Parents dependent on retirement-age children

Caregiving: Long life has its complications, not the least of which is how best to care for elders when one's own years are advanced.

Life After 50

May 06, 2001|By Liz Doup | Liz Doup,Knight Ridder / Tribune

Murray Smith had a tough decision. Who gets help first?

His mother-in-law just fell in their home. His wife, Shirley, rushed to help. But she was recovering from surgery, and the exertion was too much. She fainted.

Luckily, both women were OK. But at that moment, his dilemma was painfully clear: It can be tough caring for seniors when you're a senior yourself.

Smith is 74. His wife is 72. Her mother is 108.

The Smiths, who live in Sunrise, Fla., didn't envision a retirement spent as caregivers. But with people older than 85 now the nation's fastest-growing age group, they're hardly unique.

Never in history have so many people lived so long. As a result, the old now take care of those even older.

Bringing Mom or Dad into your home can be a bittersweet experience. On the plus side: It's your last chance to share time together and help your family as they once helped you.

"It's about love," says Sandra Blech, executive director of the Daniel Cantor Senior Center in Sunrise, Fla. "A lot of people say, 'My mother took care of me, now it's my turn to take care of her.'"

On the downside: Your time and money are increasingly precious and your own health is a concern. It can strain marriages, disrupt privacy and curtail freedom.

"Caregiving takes its toll, especially on older people," says Suzanne Mintz, president of the National Family Caregivers Association. "They can wear themselves out taking care of someone else."

For 20 years, the Smiths lived in a condo complex that was home to a mix of families and older people, so Smith could check on her mother.

Eight years ago, the Smiths, thinking of their own advancing age, moved to a retirement community.

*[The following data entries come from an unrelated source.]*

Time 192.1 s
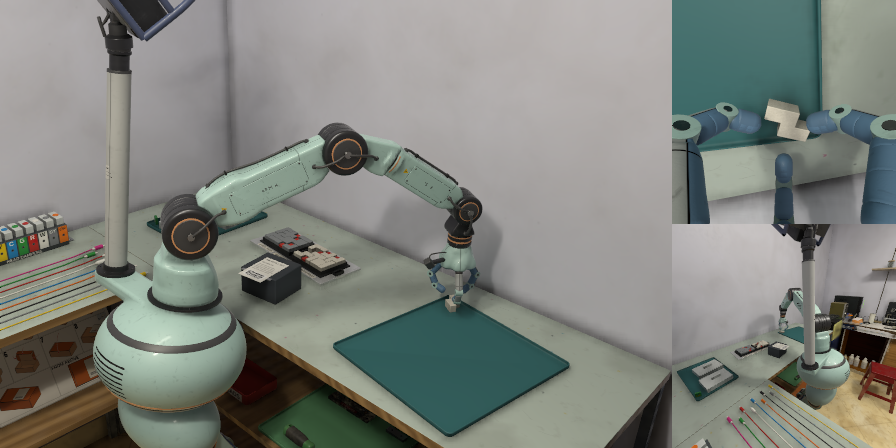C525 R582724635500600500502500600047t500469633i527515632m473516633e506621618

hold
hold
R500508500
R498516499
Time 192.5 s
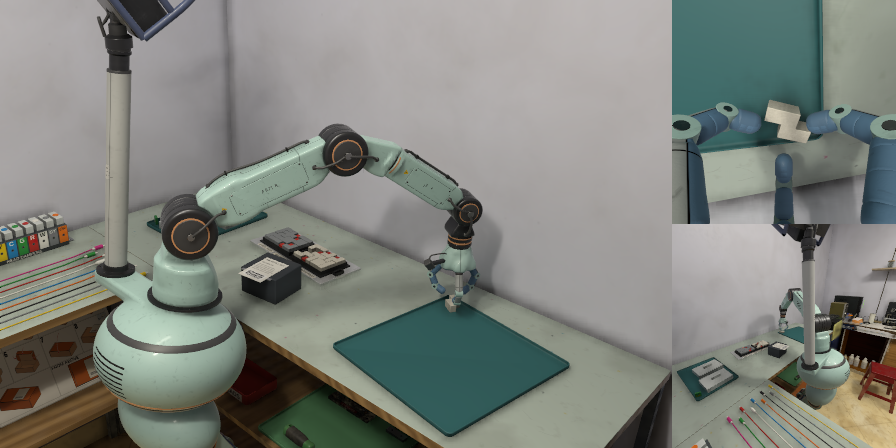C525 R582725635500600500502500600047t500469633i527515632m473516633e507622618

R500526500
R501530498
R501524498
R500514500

Murray wanted to be near a golf course. Shirley wanted neighbors her age. Too frail to live alone, Scheer moved in with them. She was 100 at the time.

"My mother never thought she'd live this long," says Smith, who watches her mother as she maneuvers her walker to the sofa and sits down, unaided. "Neither did I."

The key to successful caregiving is finding that delicate balance between the caregiver's needs and those getting the care, Mintz says.

Though long past traditional retirement age, Smith and her husband helped find that balance by part-time work.

Shirley Smith is a human resources manager; Murray Smith works in mosquito control. In part, work gives them a break from caregiving duties. When the Smiths are on the job, Scheer is in adult day care.

Caregiving can bring parents and children together after decades of distance and independence.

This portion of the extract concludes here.